Каждый партизан уже выполнял свою задачу, может быть самую главную, — разговаривал с людьми. Это были настоящие собрания, которые должны были дать копривштичанам самые правильные представления о нас и целях нашей борьбы. Мы знали, где находимся, и поэтому говорили вдохновенно.

Многие из бенковцев еще совсем недавно учились в Копривштице, и теперь они отправились навестить хозяев, у которых жили на квартирах. Копривштицкие хозяйки охотно предоставляли комнаты студентам, заботливо ухаживали за постояльцами, может быть, отчасти и потому, что это приносило им материальные выгоды. Ребята жили маленькими коммунами — сегодня все ели запасы одного, завтра — другого. Так они сближались друг с другом, а хозяйки привыкали к ним, как к своим. Сейчас эти женщины, встретившись с бывшими постояльцами, ревели во весь голос, и нельзя было понять — от радости или от опасений за жизнь полюбившихся им парней.

Естественно, что самое большое внимание привлекли к себе две наши партизанки. Светла держалась гордо, ее строгое лицо лишь изредка озарялось улыбкой. Может быть сама того не сознавая, она хотела казаться взрослее и серьезнее. Всем своим видом она опровергала грязные слухи о партизанках и утверждения некоторых, что военное дело — не для женщин.

Лена покоряла своей миловидностью и доброй улыбкой. Она была олицетворением скромности. Трудно было представить, что это — героическая женщина, но стоило познакомиться с ней поближе, как возникало чувство восхищения и глубокого уважения к ней.

Орлин возбуждал воображение детворы своей бунтовщической бородой. Для них он был не легендой, а живым боевым четником, особенно после того как надел юнацкую одежду. Да что там говорить о детях и девушках — и мы были от него в восторге, чувствуя подсознательно, что отблеск его великолепия ложится на каждого из нас. То ботевское, что мы видели в нем и раньше, теперь нас просто покоряло.

В затруднительном положении оказался Детелин. Копривштичане радовались ему, каждый хотел его обнять, видя в нем своего сына. А Детелин оставался совершенно неприступным, хотя видно было, как гордится он любовью горожан, которых не могла остановить даже трехлинейка, торчавшая у Детелина из-за спины.

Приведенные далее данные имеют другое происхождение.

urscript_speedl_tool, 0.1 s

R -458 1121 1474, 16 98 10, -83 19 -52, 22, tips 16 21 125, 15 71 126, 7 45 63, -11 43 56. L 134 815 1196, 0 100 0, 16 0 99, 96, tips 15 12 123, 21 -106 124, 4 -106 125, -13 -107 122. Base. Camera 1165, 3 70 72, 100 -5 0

А Дапко... Ох уж этот Дапко! Высокий, раскрасневшийся, он прохаживался, как деревенский парень в хороводе, с парабеллумом в руке (он его называл «палабера»), привязанным тоненькой веревкой к кисти. Встречая кого-нибудь, он одним махом подносил дуло к своему виску, как будто сейчас выстрелит, но нет — это он артистически-небрежно отдавал честь и снисходительно бросал:

— Привет...

Богатеи, глядя на него, только охали, вид у них был обреченный. А Дапко искренне торжествовал.

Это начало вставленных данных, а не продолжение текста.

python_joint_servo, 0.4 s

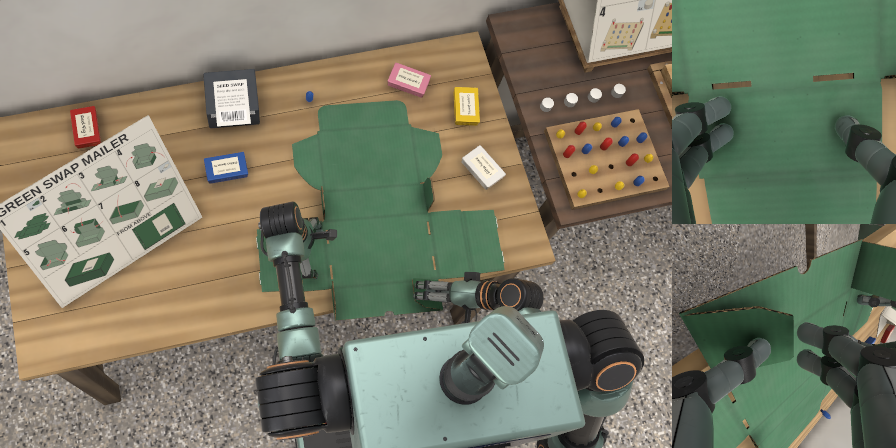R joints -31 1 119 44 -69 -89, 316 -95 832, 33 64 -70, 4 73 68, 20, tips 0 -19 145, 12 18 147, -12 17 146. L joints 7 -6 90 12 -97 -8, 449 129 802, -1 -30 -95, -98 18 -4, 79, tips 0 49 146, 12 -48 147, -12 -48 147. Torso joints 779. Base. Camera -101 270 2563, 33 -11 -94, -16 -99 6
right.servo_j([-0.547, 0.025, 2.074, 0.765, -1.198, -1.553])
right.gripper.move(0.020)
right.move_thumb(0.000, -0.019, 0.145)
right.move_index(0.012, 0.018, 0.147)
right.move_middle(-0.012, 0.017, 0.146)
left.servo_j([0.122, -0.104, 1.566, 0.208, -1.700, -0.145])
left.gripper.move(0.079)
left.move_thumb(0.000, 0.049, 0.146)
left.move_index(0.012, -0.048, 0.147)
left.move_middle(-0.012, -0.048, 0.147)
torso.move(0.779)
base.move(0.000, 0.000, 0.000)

Еще перед операцией он требовал, чтобы мы уничтожили всех реакционеров. И сейчас я обратился к нему с вопросом:

— Ну скажи окончательно, сколько гадов прихлопнем?

— Да нет смысла, — отвечал он устало.

— Как это? Мы что, отпустим их всех?

— Разве ты не видишь — все от страха дрожат!..

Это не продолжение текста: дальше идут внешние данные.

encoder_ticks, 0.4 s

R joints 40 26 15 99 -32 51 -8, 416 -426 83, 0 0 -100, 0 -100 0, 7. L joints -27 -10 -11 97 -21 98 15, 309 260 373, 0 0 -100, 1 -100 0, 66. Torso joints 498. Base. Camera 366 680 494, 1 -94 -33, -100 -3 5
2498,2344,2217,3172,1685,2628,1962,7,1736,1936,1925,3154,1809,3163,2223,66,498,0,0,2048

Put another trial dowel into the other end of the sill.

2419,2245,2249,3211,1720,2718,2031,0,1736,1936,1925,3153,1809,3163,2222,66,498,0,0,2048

Это было презрительное великодушие, но пребывание в родном месте, видно, смягчило гнев парня.

Дапко должен был заниматься интендантскими делами, однако его праздничному настроению не было видно конца. Я отошел, чтобы помочь Орлину. Мы раздали людям шерсть, ткань, зерно. В кооперации мы наполнили несколько рюкзаков реквизированным салом и... убийственно соленой хамсой...


Пенко ходил ошеломленный.

— Андро, ты видишь, куда мы пришли, а? Копривштица!

— Тебе что, не верится?

— Да, странно как-то...

Я обнял его за плечи, и мы отправились к общинному управлению, но внезапно он остановился:

— Пойдем. Покажешь мне дом Бенковского!

Я не был уверен, что дом уцелел, но твердо знал, что музея там нет.

— Да разве это возможно, чтобы не было музея Бенковского? Слушай, Андро, ну и дикари же эти буржуи!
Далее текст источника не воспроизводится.